Wandering Thoughts archives

2020-09-28

My likely path away from spinning hard drives on my home desktop

One of my goals for my home desktop is to move entirely to solid state storage. Well, it's a goal for both my home and work machine, and I originally expected to get there first at home, but then work had spare money and suddenly my work machine has been all solid state for some time (which is great except for the bit where I'm not at work to enjoy it).

Moving to all solid state at work was relatively straightforward because all of my old storage on my work machine was relatively small; I had a mirrored pair of 250 GB SSDs, a mirrored pair of 1 TB HDs, and a third 500 GB HD for less important things, and none of them were all too full. This was easily all replaced with a pair of reasonable sized NVMe drives and a pair of 2 TB SSDs, which weren't that expensive even in late 2019. Unfortunately my home machine is better configured; I currently have a mirrored pair of 750 GB SSDs and a mirrored pair of '3 TB' HDs (one of them is a 4 TB HD, but since it's mirrored the extra TB is wasted). The HDs are used for a LVM volume that has only about 1.4 TiB allocated, so in theory I could get away with a pair of 2 TB SSDs as the replacement for these HDs. However, that would leave me relatively short of extra space for things like digital photography (those RAW files add up fast).

The obvious replacement and supplement for my current 750 GB SSDs is a pair of decent 1 TB NVMe drives, which seem to be not too expensive these days.
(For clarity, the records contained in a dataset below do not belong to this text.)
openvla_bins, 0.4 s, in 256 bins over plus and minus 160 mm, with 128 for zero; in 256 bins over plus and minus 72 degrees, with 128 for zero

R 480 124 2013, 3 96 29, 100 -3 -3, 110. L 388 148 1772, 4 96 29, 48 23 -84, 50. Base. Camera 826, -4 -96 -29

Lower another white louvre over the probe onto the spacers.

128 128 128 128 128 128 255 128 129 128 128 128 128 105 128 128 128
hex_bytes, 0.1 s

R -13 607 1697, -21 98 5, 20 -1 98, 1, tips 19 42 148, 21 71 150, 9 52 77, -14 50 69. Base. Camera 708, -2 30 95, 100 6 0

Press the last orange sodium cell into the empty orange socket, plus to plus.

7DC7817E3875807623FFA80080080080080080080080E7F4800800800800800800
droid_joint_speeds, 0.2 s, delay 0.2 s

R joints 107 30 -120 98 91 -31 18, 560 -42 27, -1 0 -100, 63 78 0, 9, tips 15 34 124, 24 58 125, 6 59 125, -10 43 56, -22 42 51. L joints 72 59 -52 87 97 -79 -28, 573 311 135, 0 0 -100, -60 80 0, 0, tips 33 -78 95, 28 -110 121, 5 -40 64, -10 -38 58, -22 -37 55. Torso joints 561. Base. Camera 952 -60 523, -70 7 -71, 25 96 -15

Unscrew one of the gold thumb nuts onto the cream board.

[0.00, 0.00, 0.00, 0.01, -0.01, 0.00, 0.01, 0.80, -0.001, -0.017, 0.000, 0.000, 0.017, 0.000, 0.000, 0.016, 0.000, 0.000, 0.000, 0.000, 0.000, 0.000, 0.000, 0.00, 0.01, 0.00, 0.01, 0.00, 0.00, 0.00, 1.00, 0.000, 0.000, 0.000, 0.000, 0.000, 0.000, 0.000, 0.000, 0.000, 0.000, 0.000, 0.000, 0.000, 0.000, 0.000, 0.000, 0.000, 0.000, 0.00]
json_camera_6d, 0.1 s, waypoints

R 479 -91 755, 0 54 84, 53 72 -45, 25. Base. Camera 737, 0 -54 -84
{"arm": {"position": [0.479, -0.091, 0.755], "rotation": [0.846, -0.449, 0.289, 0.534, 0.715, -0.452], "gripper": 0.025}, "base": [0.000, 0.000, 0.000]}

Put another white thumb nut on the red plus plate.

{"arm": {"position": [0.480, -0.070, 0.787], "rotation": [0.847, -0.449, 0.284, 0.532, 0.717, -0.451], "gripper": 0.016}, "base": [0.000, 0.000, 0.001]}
Unfortunately there is not as good a replacement for my pair of 3 TB HDs. While 4 TB SSDs are available, they cost noticeably more per GB than 2 TB SSDs do (as I write this, one large Canadian online retailer lists WD Blue 2 TB SSDs for $304 and the 4 TB version for $709). One option would be to shrug and pay the premium for future proofing things; another would be to buy a pair of 2 TB SSDs and rely on a combination of the extra space on the NVMe drives, reusing my current 750 GB SSDs, and rationalizing space usage when I migrate from my old LVM setup to ZFS on the new SSDs.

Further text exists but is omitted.